In July 2025, two different AI systems hit gold-medal standard at the International Mathematical Olympiad, both inside the standard competition window and both working end-to-end in natural language. They solved five out of six problems. OpenAI researcher Alexander Wei described what the model had done as "intricate, watertight arguments at the level of human mathematicians." He was not reaching for marketing language; he was describing the result. This was not supposed to happen yet.

Alexander Wei

"Intricate, watertight arguments at the level of human mathematicians," said Alexander Wei, describing the model's performance at the International Mathematical Olympiad.

Alexander Wei, Researcher at OpenAI

What's Actually Changed in the Last Six Months?

The most striking evidence comes from research on task complexity and time horizons. In March 2025, a research group called METR published a benchmark asking a simple question: how long a task, measured in human expert labor, can an AI agent complete with 50 percent reliability? Their answer was that time horizons had been doubling roughly every seven months over the previous six years. By 2026, the curve had bent sharply. METR's updated Time Horizon 1.1 work puts the post-2023 doubling time at 131 days, and the post-2024 estimate at 88.6 days. Their live page now warns that measurements above 16 hours are unreliable with the current task suite.

This doesn't mean an AI literally sits there doing sixteen uninterrupted hours of work. METR is explicit about that. It means the system can complete tasks that would take a human expert that long, at the specified reliability level. These are not chatbots answering questions. These are agents that read your codebase, plan multi-step changes, run tests, fix failures, switch tactics when stuck, commit results, and open pull requests for review.

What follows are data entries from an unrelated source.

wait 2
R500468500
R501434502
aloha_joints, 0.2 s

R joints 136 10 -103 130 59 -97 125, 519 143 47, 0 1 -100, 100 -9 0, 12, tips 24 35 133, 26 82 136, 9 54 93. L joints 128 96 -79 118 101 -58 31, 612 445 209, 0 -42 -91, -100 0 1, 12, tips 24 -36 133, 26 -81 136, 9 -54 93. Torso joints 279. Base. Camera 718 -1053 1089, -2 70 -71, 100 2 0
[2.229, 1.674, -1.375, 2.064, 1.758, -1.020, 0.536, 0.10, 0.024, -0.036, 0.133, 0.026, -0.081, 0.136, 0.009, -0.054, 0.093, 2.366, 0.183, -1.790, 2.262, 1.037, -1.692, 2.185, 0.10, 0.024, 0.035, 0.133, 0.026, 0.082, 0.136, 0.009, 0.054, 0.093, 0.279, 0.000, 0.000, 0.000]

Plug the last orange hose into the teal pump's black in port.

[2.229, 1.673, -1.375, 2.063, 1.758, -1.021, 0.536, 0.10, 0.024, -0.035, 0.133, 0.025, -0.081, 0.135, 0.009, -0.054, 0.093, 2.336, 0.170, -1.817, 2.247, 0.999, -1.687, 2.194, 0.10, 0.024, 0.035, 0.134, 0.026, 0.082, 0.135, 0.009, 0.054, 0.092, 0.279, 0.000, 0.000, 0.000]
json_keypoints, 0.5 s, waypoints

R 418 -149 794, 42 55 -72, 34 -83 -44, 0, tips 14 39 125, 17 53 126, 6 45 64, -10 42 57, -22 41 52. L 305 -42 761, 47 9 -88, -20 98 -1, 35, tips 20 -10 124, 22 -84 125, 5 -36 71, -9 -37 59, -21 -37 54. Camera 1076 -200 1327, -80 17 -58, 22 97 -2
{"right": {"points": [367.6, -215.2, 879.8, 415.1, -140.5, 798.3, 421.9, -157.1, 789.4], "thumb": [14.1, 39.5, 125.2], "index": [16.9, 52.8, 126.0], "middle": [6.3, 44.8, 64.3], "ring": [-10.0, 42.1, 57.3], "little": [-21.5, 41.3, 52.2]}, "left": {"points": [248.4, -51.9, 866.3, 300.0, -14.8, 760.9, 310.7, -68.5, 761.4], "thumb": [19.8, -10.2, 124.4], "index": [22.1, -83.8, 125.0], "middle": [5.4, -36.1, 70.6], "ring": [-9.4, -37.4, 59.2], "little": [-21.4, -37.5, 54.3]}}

Twelve months ago, this was a research curiosity. Today, Claude Code, Codex, Cursor, Devin, and Replit Agent are production tools used by serious engineering teams on real codebases. On the official SWE-bench Verified leaderboard, Claude Opus 4.6 sits at 75.6 percent and GPT-5-2 Codex at 72.8 percent. Provider-reported single-attempt tables put top models clustered around 80 percent. Even on the harder SWE-bench Pro version, GPT-5.4 reaches 59.1 percent, Muse Spark 55 percent, and Claude Opus 4.6 at 51.9 percent. That is not toy performance. That is not a chatbot. That is a machine resolving real software tasks at a level that would have sounded deranged three years ago.

How to Understand What's Actually Happening With AI Right Now

• Stop Waiting for a Threshold: The AGI debate assumes there's a clear line between "not AGI" and "AGI." The evidence suggests capability is advancing continuously across multiple domains simultaneously, making any single threshold increasingly arbitrary.
• Watch Real-World Adoption, Not Headlines: Anthropic overtook OpenAI in business adoption in April 2026 on Ramp's data, 34.4 percent to 32.3 percent, the first time that had happened. Companies are voting with their wallets on which systems actually work for real tasks.
• Pay Attention to Benchmark Saturation: When a test built to measure the frontier becomes saturated in months, it tells you something important: the frontier moved faster than we expected, and our measurement tools are no longer reliable guides to capability.
• Focus on Task Complexity, Not Test Scores: The shift from "can this model answer a question?" to "can this system complete a month-long project?" represents a fundamental change in what these systems can do, regardless of what we call it.

The real conversation isn't about whether AGI has arrived. It's about whether we're paying attention to what's actually happening while we argue about definitions. The benchmarks are breaking. The systems are solving problems we thought were years away. And the world is moving on without waiting for consensus on what to call it.